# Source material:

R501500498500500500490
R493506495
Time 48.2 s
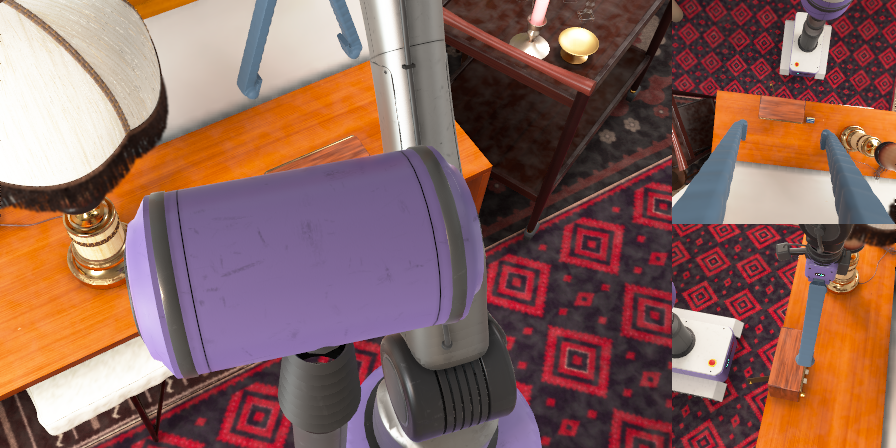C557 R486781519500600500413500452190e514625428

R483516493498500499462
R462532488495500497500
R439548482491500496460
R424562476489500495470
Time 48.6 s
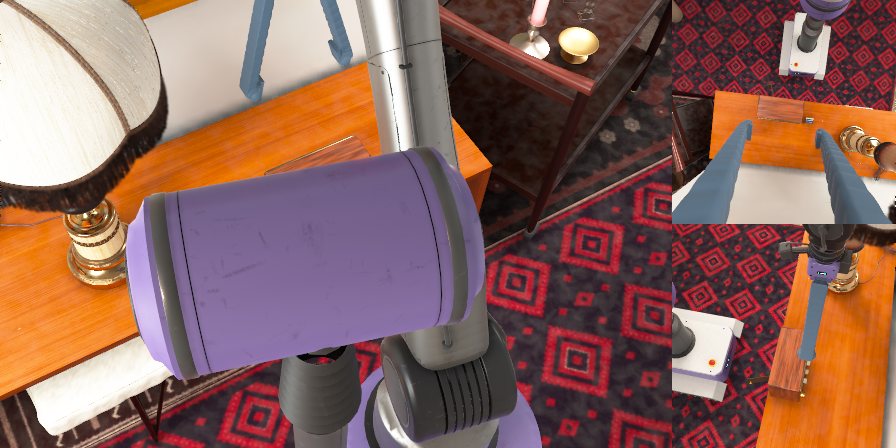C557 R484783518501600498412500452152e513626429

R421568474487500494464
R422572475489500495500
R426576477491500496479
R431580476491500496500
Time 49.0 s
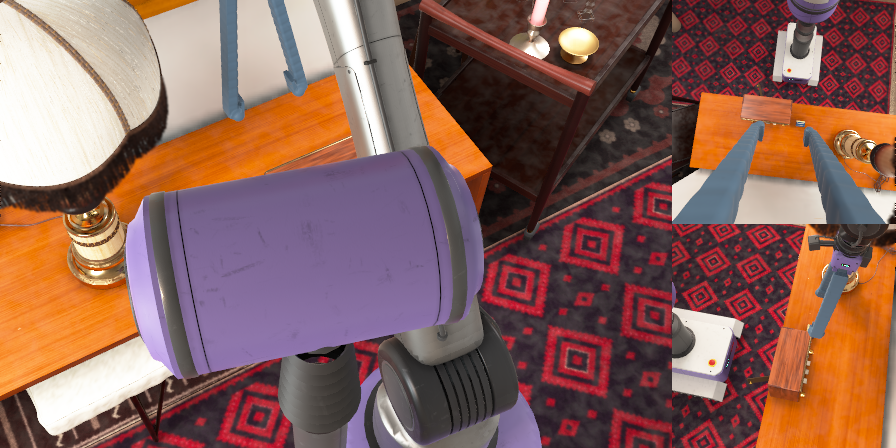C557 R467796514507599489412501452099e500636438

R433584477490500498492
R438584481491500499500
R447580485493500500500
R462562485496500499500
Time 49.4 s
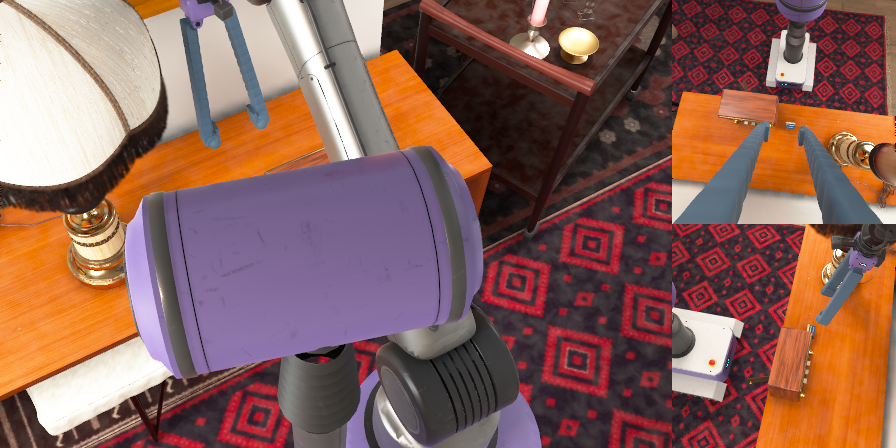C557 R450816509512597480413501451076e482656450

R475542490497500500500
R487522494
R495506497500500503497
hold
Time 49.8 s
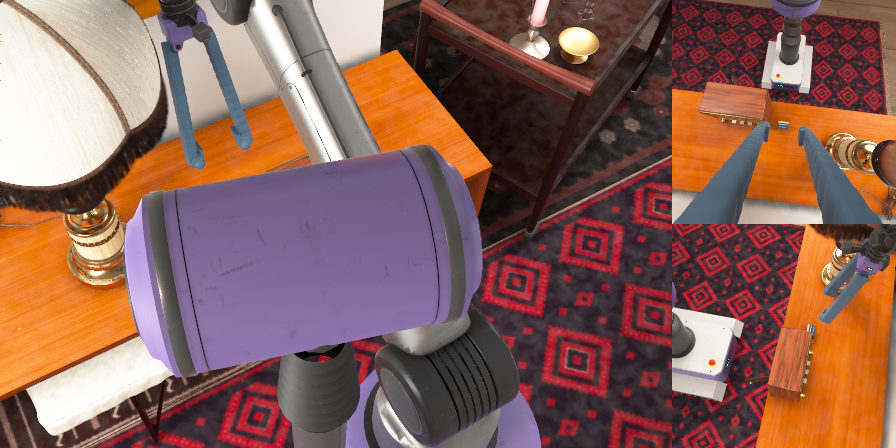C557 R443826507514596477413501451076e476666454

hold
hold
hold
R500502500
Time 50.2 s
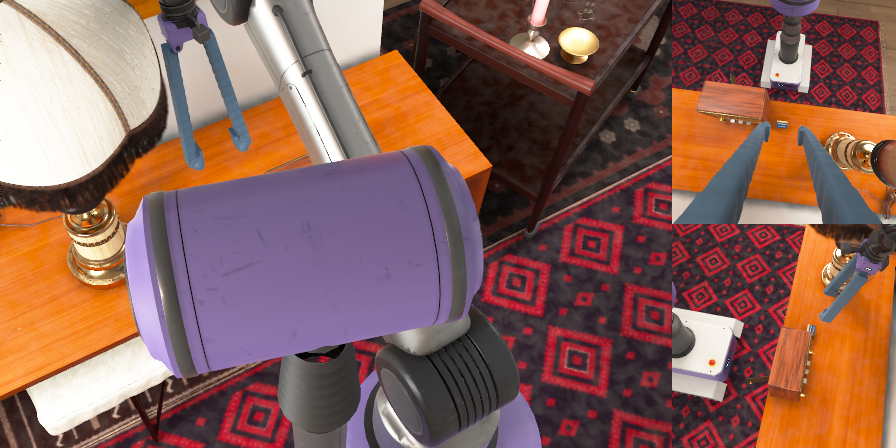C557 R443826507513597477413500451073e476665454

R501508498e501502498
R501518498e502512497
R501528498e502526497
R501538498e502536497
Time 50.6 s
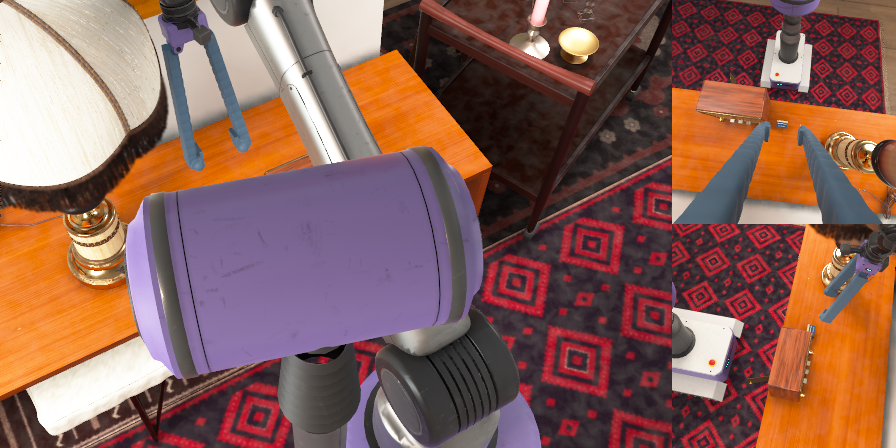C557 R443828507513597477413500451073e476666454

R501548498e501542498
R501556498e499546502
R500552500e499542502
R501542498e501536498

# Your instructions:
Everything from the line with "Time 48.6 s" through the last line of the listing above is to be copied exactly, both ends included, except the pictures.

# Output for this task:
Time 48.6 s
C557 R484783518501600498412500452152e513626429

R421568474487500494464
R422572475489500495500
R426576477491500496479
R431580476491500496500
Time 49.0 s
C557 R467796514507599489412501452099e500636438

R433584477490500498492
R438584481491500499500
R447580485493500500500
R462562485496500499500
Time 49.4 s
C557 R450816509512597480413501451076e482656450

R475542490497500500500
R487522494
R495506497500500503497
hold
Time 49.8 s
C557 R443826507514596477413501451076e476666454

hold
hold
hold
R500502500
Time 50.2 s
C557 R443826507513597477413500451073e476665454

R501508498e501502498
R501518498e502512497
R501528498e502526497
R501538498e502536497
Time 50.6 s
C557 R443828507513597477413500451073e476666454

R501548498e501542498
R501556498e499546502
R500552500e499542502
R501542498e501536498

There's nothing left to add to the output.